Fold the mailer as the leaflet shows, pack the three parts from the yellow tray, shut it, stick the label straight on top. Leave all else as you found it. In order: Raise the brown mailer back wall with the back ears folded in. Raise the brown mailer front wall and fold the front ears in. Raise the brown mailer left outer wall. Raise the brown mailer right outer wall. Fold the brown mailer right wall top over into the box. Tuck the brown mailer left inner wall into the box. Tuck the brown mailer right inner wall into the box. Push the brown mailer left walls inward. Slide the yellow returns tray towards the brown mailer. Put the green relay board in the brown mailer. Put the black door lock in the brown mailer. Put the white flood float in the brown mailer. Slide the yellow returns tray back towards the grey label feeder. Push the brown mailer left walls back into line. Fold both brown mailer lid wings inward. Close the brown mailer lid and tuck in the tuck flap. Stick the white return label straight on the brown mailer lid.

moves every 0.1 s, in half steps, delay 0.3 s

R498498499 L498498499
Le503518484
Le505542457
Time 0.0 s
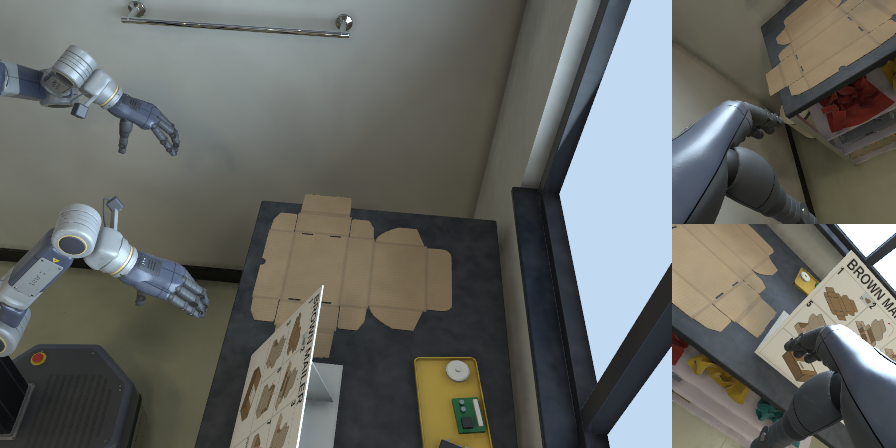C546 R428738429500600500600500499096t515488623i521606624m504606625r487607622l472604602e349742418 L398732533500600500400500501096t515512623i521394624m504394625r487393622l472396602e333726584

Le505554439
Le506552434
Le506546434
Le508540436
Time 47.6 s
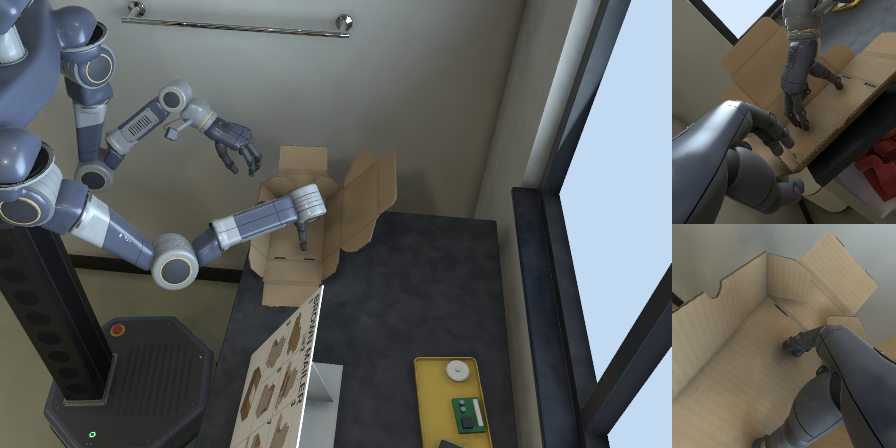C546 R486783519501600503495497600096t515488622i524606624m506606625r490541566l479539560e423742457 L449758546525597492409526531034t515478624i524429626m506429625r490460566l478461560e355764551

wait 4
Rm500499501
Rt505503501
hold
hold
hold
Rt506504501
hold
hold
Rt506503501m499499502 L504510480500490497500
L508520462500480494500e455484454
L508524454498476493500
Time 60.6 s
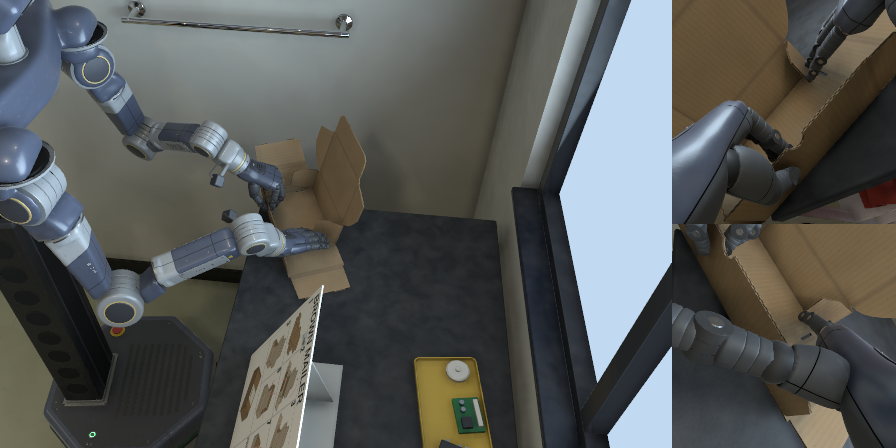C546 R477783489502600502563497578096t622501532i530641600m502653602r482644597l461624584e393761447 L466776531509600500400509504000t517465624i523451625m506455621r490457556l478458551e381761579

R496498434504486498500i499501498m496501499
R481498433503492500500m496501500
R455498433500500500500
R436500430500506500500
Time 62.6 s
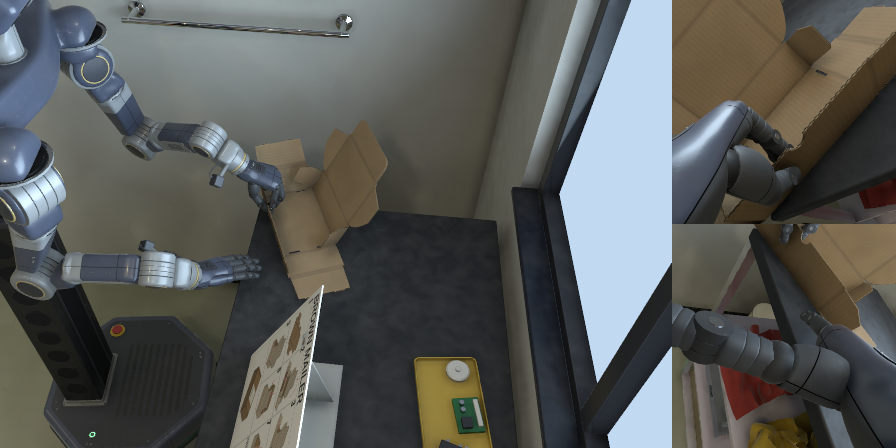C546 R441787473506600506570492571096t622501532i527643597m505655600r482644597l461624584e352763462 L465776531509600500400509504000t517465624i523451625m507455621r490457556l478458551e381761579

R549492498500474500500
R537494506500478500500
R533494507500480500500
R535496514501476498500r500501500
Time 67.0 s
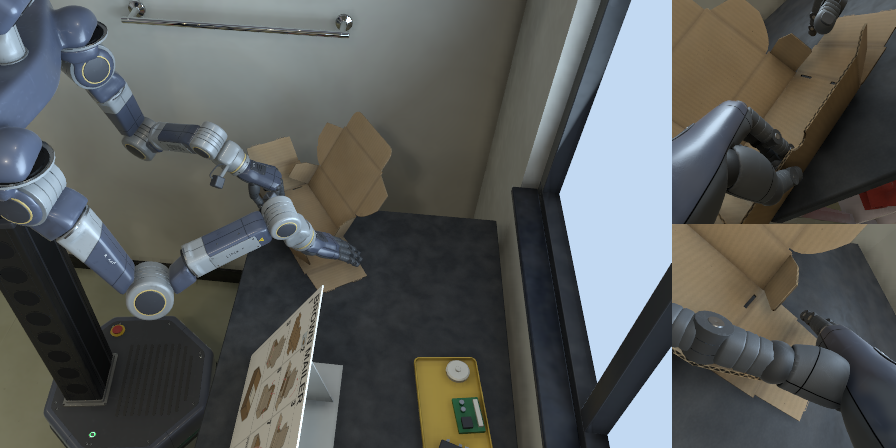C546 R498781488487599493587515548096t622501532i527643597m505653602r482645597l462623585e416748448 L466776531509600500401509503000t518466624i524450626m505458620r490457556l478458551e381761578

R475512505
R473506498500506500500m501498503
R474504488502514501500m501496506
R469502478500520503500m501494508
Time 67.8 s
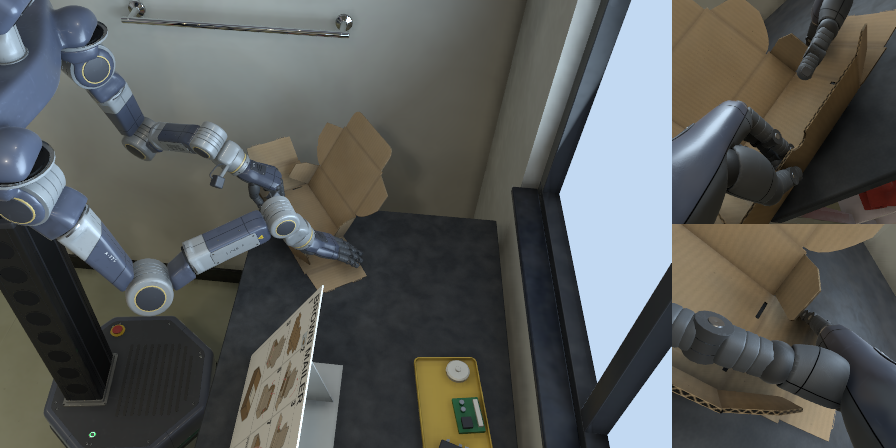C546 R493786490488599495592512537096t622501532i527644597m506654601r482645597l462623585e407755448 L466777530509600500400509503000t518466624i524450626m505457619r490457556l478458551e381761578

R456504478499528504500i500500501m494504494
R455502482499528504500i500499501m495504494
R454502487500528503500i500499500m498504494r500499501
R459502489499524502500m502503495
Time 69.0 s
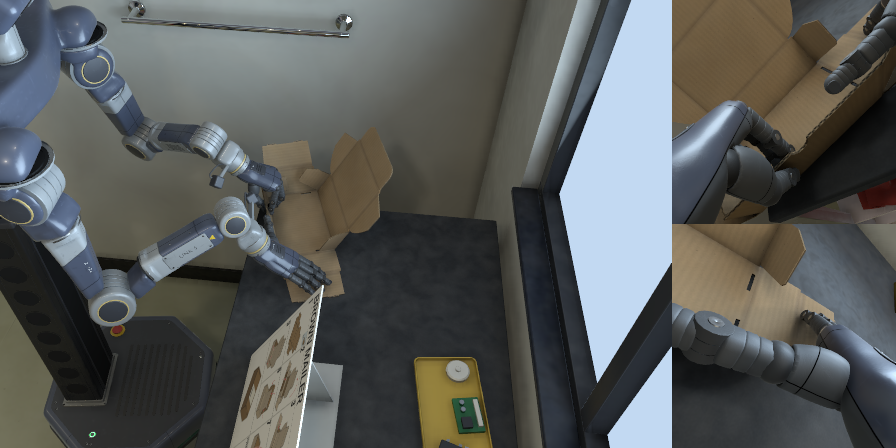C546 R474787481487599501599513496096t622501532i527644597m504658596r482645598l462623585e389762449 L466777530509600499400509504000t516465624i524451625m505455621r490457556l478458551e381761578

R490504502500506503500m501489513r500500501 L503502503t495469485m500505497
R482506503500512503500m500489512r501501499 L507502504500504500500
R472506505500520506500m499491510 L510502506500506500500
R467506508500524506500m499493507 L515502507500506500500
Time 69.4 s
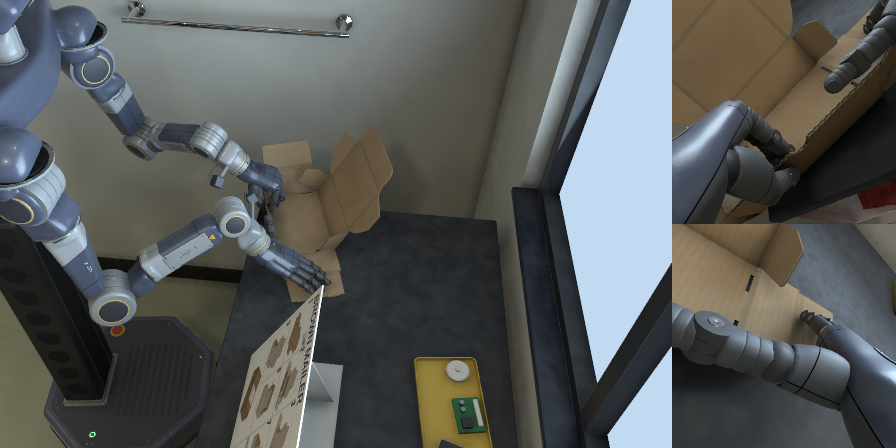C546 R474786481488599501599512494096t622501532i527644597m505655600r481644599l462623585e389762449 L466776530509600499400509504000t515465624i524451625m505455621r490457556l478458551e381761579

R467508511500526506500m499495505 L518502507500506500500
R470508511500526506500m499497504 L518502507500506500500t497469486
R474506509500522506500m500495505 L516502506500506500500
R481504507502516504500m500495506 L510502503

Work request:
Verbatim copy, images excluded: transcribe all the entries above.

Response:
Fold the mailer as the leaflet shows, pack the three parts from the yellow tray, shut it, stick the label straight on top. Leave all else as you found it. In order: Raise the brown mailer back wall with the back ears folded in. Raise the brown mailer front wall and fold the front ears in. Raise the brown mailer left outer wall. Raise the brown mailer right outer wall. Fold the brown mailer right wall top over into the box. Tuck the brown mailer left inner wall into the box. Tuck the brown mailer right inner wall into the box. Push the brown mailer left walls inward. Slide the yellow returns tray towards the brown mailer. Put the green relay board in the brown mailer. Put the black door lock in the brown mailer. Put the white flood float in the brown mailer. Slide the yellow returns tray back towards the grey label feeder. Push the brown mailer left walls back into line. Fold both brown mailer lid wings inward. Close the brown mailer lid and tuck in the tuck flap. Stick the white return label straight on the brown mailer lid.

moves every 0.1 s, in half steps, delay 0.3 s

R498498499 L498498499
Le503518484
Le505542457
Time 0.0 s
C546 R428738429500600500600500499096t515488623i521606624m504606625r487607622l472604602e349742418 L398732533500600500400500501096t515512623i521394624m504394625r487393622l472396602e333726584

Le505554439
Le506552434
Le506546434
Le508540436
Time 47.6 s
C546 R486783519501600503495497600096t515488622i524606624m506606625r490541566l479539560e423742457 L449758546525597492409526531034t515478624i524429626m506429625r490460566l478461560e355764551

wait 4
Rm500499501
Rt505503501
hold
hold
hold
Rt506504501
hold
hold
Rt506503501m499499502 L504510480500490497500
L508520462500480494500e455484454
L508524454498476493500
Time 60.6 s
C546 R477783489502600502563497578096t622501532i530641600m502653602r482644597l461624584e393761447 L466776531509600500400509504000t517465624i523451625m506455621r490457556l478458551e381761579

R496498434504486498500i499501498m496501499
R481498433503492500500m496501500
R455498433500500500500
R436500430500506500500
Time 62.6 s
C546 R441787473506600506570492571096t622501532i527643597m505655600r482644597l461624584e352763462 L465776531509600500400509504000t517465624i523451625m507455621r490457556l478458551e381761579

R549492498500474500500
R537494506500478500500
R533494507500480500500
R535496514501476498500r500501500
Time 67.0 s
C546 R498781488487599493587515548096t622501532i527643597m505653602r482645597l462623585e416748448 L466776531509600500401509503000t518466624i524450626m505458620r490457556l478458551e381761578

R475512505
R473506498500506500500m501498503
R474504488502514501500m501496506
R469502478500520503500m501494508
Time 67.8 s
C546 R493786490488599495592512537096t622501532i527644597m506654601r482645597l462623585e407755448 L466777530509600500400509503000t518466624i524450626m505457619r490457556l478458551e381761578

R456504478499528504500i500500501m494504494
R455502482499528504500i500499501m495504494
R454502487500528503500i500499500m498504494r500499501
R459502489499524502500m502503495
Time 69.0 s
C546 R474787481487599501599513496096t622501532i527644597m504658596r482645598l462623585e389762449 L466777530509600499400509504000t516465624i524451625m505455621r490457556l478458551e381761578

R490504502500506503500m501489513r500500501 L503502503t495469485m500505497
R482506503500512503500m500489512r501501499 L507502504500504500500
R472506505500520506500m499491510 L510502506500506500500
R467506508500524506500m499493507 L515502507500506500500
Time 69.4 s
C546 R474786481488599501599512494096t622501532i527644597m505655600r481644599l462623585e389762449 L466776530509600499400509504000t515465624i524451625m505455621r490457556l478458551e381761579

R467508511500526506500m499495505 L518502507500506500500
R470508511500526506500m499497504 L518502507500506500500t497469486
R474506509500522506500m500495505 L516502506500506500500
R481504507502516504500m500495506 L510502503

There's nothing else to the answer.